Damian yelled out in rage and charged at Slade. Damian slashed his sword as expertly as Slade dodged it. The few cuts he could get in were useless given Slade’s healing factor. Just as Damian was given the edge, the shock of a taser ripped through his body, causing him to fall to the floor, but he refused to cry out. He glared up at Slade, who kept a steady hand on the trigger of the taser.

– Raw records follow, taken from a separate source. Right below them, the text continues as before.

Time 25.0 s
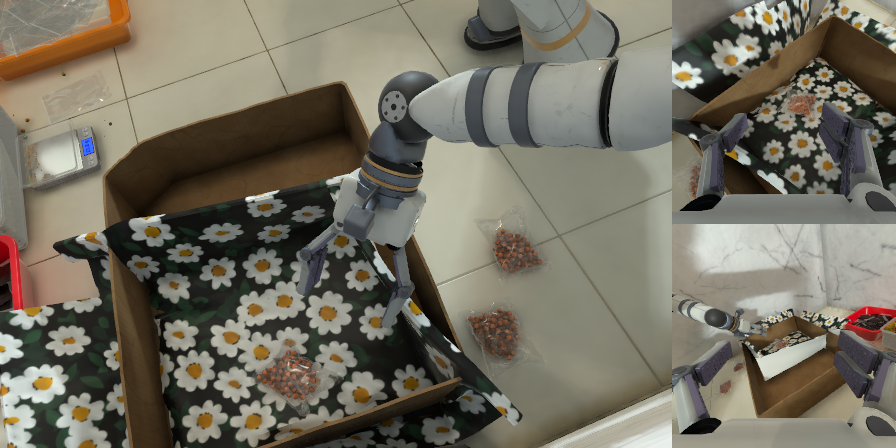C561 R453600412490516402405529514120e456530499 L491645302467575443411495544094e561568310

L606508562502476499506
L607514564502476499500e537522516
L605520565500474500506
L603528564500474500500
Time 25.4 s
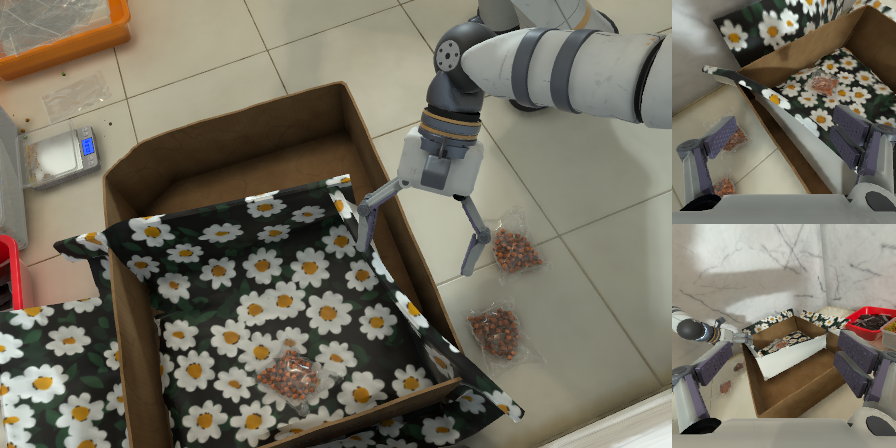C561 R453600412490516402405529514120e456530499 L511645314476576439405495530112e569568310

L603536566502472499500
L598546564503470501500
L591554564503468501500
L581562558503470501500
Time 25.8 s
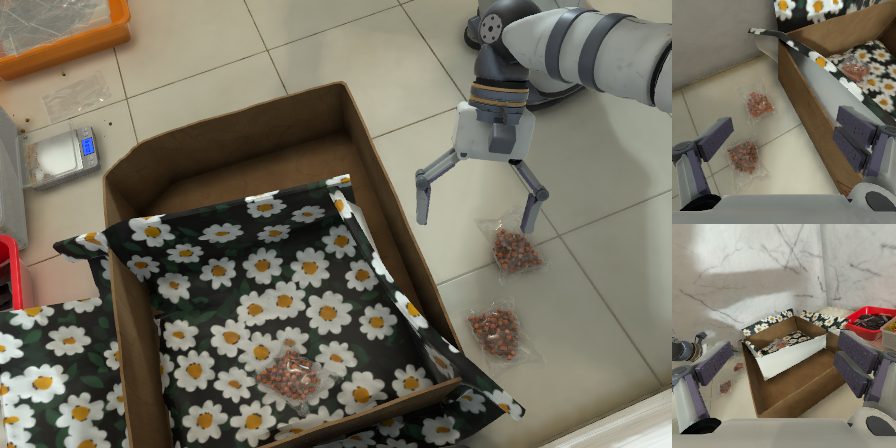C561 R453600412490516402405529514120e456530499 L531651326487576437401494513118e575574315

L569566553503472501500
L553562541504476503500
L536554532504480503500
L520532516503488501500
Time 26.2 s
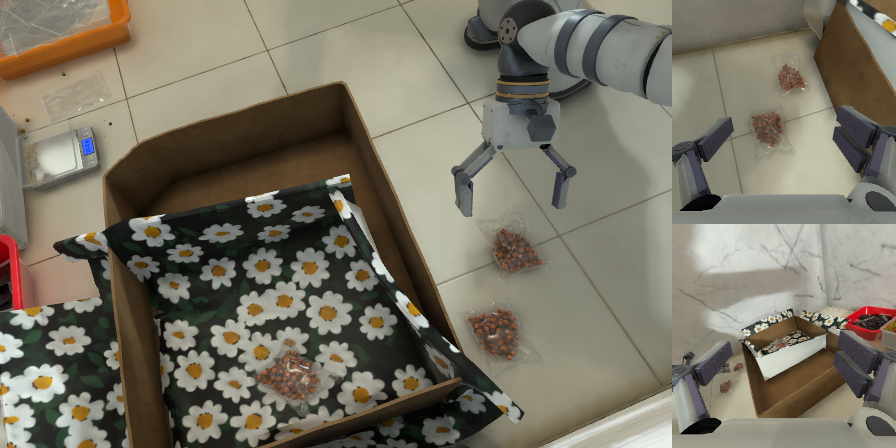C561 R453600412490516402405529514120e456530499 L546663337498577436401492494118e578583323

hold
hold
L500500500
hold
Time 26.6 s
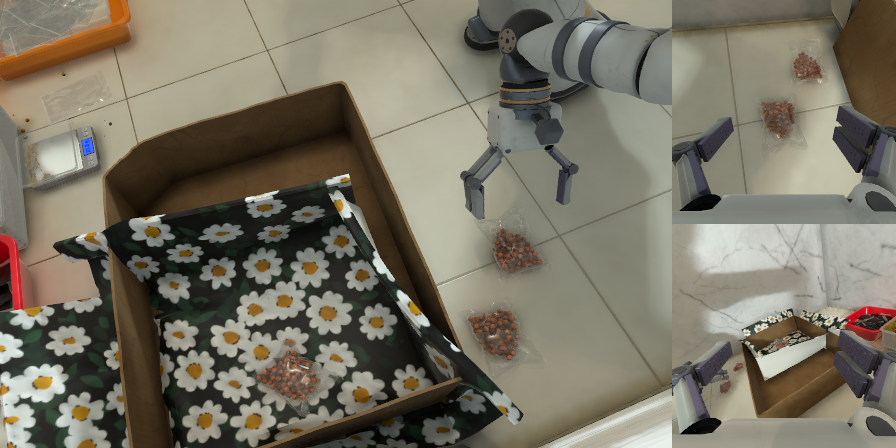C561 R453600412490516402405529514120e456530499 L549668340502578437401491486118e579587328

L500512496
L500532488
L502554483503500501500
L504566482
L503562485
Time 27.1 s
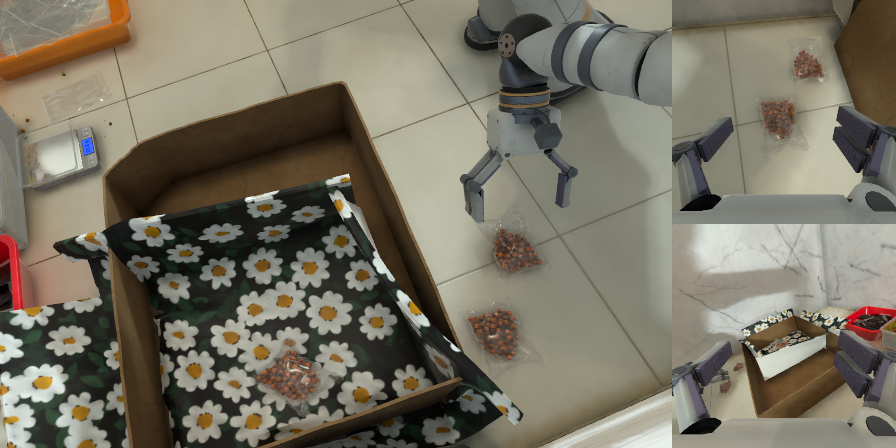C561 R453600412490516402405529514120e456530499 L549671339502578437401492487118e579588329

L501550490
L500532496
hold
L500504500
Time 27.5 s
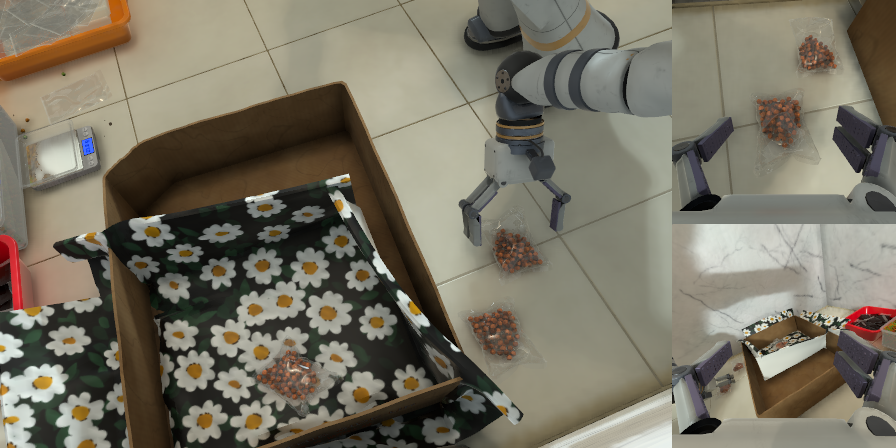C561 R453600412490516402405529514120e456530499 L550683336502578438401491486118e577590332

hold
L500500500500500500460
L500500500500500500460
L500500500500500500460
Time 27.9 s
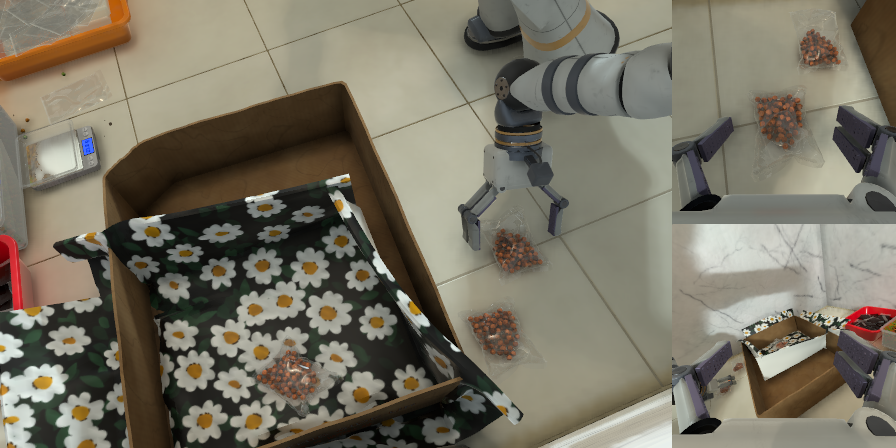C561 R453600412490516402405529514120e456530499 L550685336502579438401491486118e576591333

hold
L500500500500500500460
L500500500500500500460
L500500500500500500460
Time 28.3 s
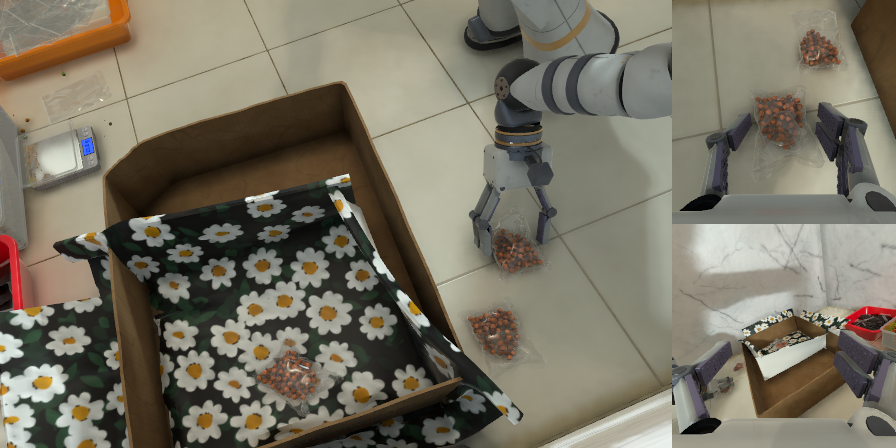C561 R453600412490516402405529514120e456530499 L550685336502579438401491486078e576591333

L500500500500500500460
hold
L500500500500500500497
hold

“Here’s what's going to happen, Damian,” Slade said, mocking him with the knowledge of his name, “I’m going to take you on as my apprentice. I’m going to make you into one of the greatest fighters known to man, like me. And you are going to obey everything I saw, because…” Slade gestured over to the giant flat screen TV that Damian had to twist his neck up to see from the floor. On it, he saw a video of his team escorting Fisher away from a crowded metropolitan area. Seemingly out of nowhere, the metahuman hired by Fisher started attacking the Titans, blasting them with some sort of ray that erupted from his hands. The ray didn’t seem to accomplish anything, and the team took down the metahuman. The video stopped, and Damian glared questioningly back up at Slade. He also noticed that the taser had stopped, and now his muscles were behaving as near-useless meat sacks, keeping him from rising.
“That metahuman,” Slade explained, smugly, “works for me. His ray injected your team with nano bots that are near untraceable. I can control them with a remote and can cause your team to experience great pain or even death. But I don’t have to. All you have to do to stop me is do anything and everything I say.”
“Fuck you,” Damian cursed from the floor, before seeing the bottom of a boot above his face, and then everything went black.